La nitidez de los colores, el aroma a rocío matinal, el cálido sentir sobre nuestras pieles a pesar del invierno, el trinar de algunos pájaros y el regusto dulce de la victoria en nuestros labios enaltecían las ánimas de todos los presentes estimulando todos sus sentidos.

Aquel día de Reyes el sol lucía como si fuese una calurosa jornada estival. Los castaños cuajados de capullos se adelantaron y a punto estaban de florecer.

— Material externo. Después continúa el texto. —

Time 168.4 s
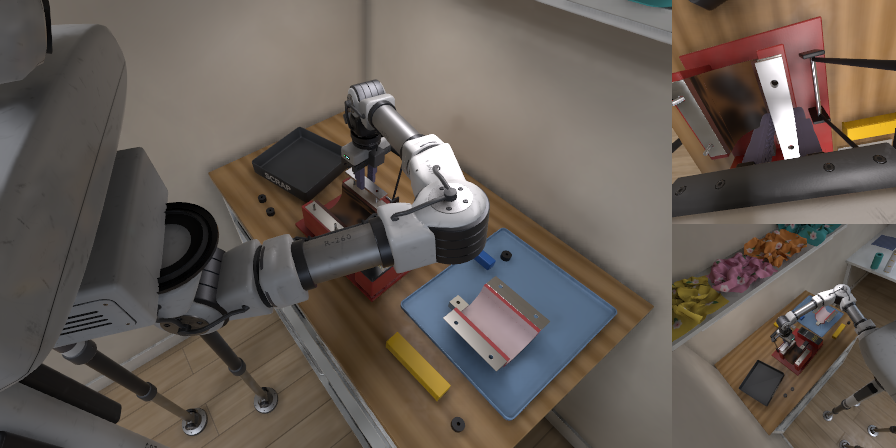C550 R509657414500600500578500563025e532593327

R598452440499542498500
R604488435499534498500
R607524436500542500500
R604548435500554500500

Desde mi mula intenté alzarme y ver el principio, o el fin, del séquito, lo que me resultó imposible.

Más de tres mil infantes avanzaban solemne y lentamente en dirección a nuestra conquista más preciada, Granada.

Tras nosotros quedaba aquella cuasi villa, cuasi campamento llamada Santa Fe. Según contaban sus primeros pobladores, antes de la llegada de las huestes no era más que una tierra yerma en habitantes.

Esas mismas huestes se despedían con melancolía de lo que había sido su albergue durante muchas y duras jornadas de lucha en contra de la herejía.

Frente a nosotros, Granada.

Aquella ciudad majestuosa que tanto se había hecho esperar y que tanta sangre cristiana había llevado a derramar durante su conquista.

La dificultad que opuso su rendición fue, precisamente, lo que más estimuló el ansia de los hombres para describir aquella reconquista como la más gloriosa de todas las que se recordaban.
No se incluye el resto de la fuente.